L’avocat de M. [X] [B] ne soulève aucun moyen.
***
Il convient de statuer en une seule et même décision sur ces deux saisines.
MOTIFS DE LA DÉCISION
I – Sur la régularité de la décision de placement en rétention
Sur le moyen tiré du caractère injustifié du placement
En application de l’article 551-2 du CESEDA, la décision de placement en rétention administrative doit être écrite et motivée.
En l’espèce, l’intéressé ne dispose d’aucun titre de séjour valable, le récépissé de sa demande d’asile en Allemagne ayant expiré en mars 2025, sans qu’une réponse ait été apportée à sa demande.
Il convient en conséquence d’écarter ce moyen.
Sur l’erreur manifeste d’appréciation des garanties de représentation
Aux termes des article L.612-2 et L.612-3 du CESEDA, il existe un risque que l’étranger se soustraie à la décision portant obligation de quitter le territoire français dont il fait l’objet, lorsque notamment il ne présente pas de garanties de représentation suffisantes, notamment parce qu’il ne peut présenter des documents d’identité ou de voyage en cours de validité, qu’il a refusé de communiquer les renseignements permettant d’établir son identité ou sa situation au regard du droit de circulation et de séjour ou a communiqué des renseignements inexacts, qu’il a refusé de se soumettre aux opérations de relevé d’empreintes digitales ou de prise de photographie prévues au 3° de l’article L. 142-1, qu’il ne justifie pas d’une résidence effective et permanente dans un local affecté à son habitation principale ou qu’il s’est précédemment soustrait aux obligations prévues aux articles L. 721-6 à L. 721-8, L. 731-1, L. 731-3, L. 733-1 à L. 733-4, L. 733-6, L. 743-13 à L. 743-15 et L. 751-5.

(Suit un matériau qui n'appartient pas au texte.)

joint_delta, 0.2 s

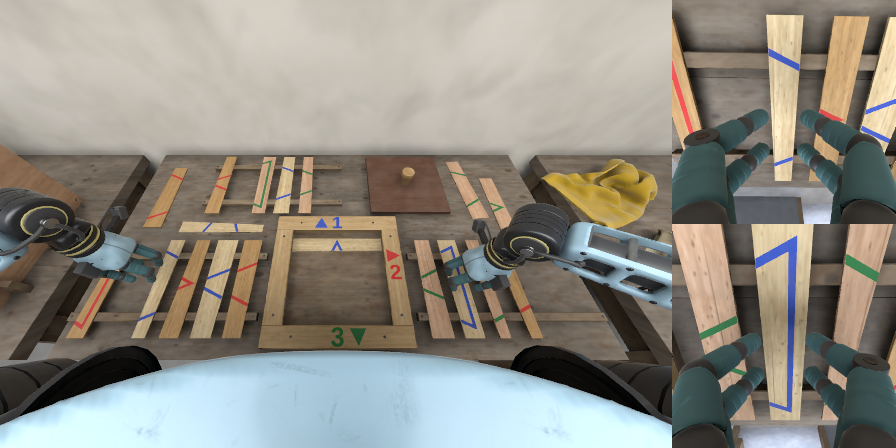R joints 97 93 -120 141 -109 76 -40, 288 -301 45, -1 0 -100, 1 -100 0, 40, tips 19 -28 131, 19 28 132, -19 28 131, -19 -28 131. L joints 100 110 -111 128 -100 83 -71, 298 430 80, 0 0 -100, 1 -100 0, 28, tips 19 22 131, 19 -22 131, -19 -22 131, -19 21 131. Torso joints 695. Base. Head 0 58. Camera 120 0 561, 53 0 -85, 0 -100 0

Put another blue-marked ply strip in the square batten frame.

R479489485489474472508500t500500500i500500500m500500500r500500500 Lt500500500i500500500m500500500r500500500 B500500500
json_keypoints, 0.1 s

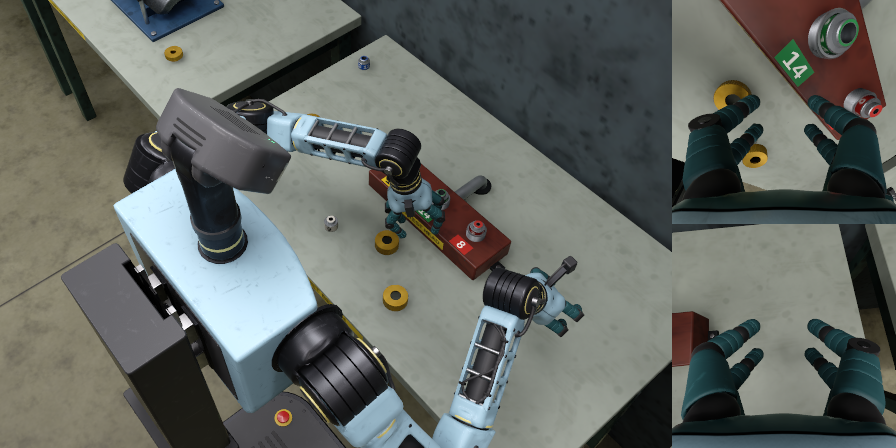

Aux termes de l’article L. 741-1 du CESEDA nouveau, l’autorité administrative peut placer en rétention, pour une durée de quatre jours, l’étranger qui se trouve dans l’un des cas prévus à l’article L. 731-1 lorsqu’il ne présente pas de garanties de représentation effectives propres à prévenir un risque de soustraction à l’exécution de la décision d’éloignement et qu’aucune autre mesure n’apparaît suffisante à garantir efficacement l’exécution effective de cette décision.
Le risque mentionné au premier alinéa est apprécié selon les mêmes critères que ceux prévus à l’article L. 612-3 ou au regard de la menace pour l’ordre public que l’étranger représente.
Aux termes de l’article L. 731-1 du CESEDA, l’autorité administrative peut assigner à résidence l’étranger qui ne peut quitter immédiatement le territoire français mais dont l’éloignement demeure une perspective raisonnable, dans les cas suivants :
1° L’étranger fait l’objet d’une décision portant obligation de quitter le territoire français, prise moins d’un an auparavant, pour laquelle le délai de départ volontaire est expiré ou n’a pas été accordé ;
2° L’étranger doit être éloigné en exécution d’une interdiction de retour sur le territoire français prise en application des articles L. 612-6, L. 612-7 et L. 612-8 ;
3° L’étranger doit être éloigné pour la mise en œuvre d’une décision prise par un autre État, en application de l’article L. 615-1 ;
4° L’étranger doit être remis aux autorités d’un autre Etat en application de l’article L. 621-1 ;
5° L’étranger doit être éloigné en exécution d’une interdiction de circulation sur le territoire français prise en application de l’article L. 622-1 ;
6° L’étranger fait l’objet d’une décision d’expulsion ;
7° L’étranger doit être éloigné en exécution d’une peine d’interdiction judiciaire du territoire prononcée en application du deuxième alinéa de l’article 131-30 du code pénal ;
8° L’étranger doit être éloigné en exécution d’une interdiction administrative du territoire français.
L’étranger qui, ayant été assigné à résidence en application du présent article, ou placé en rétention administrative en application des articles L. 741-1 ou L. 741-2, n’a pas déféré à la décision dont il fait l’objet ou, y ayant déféré, est revenu en France alors que cette décision est toujours exécutoire, peut être assigné à résidence sur le fondement du présent article.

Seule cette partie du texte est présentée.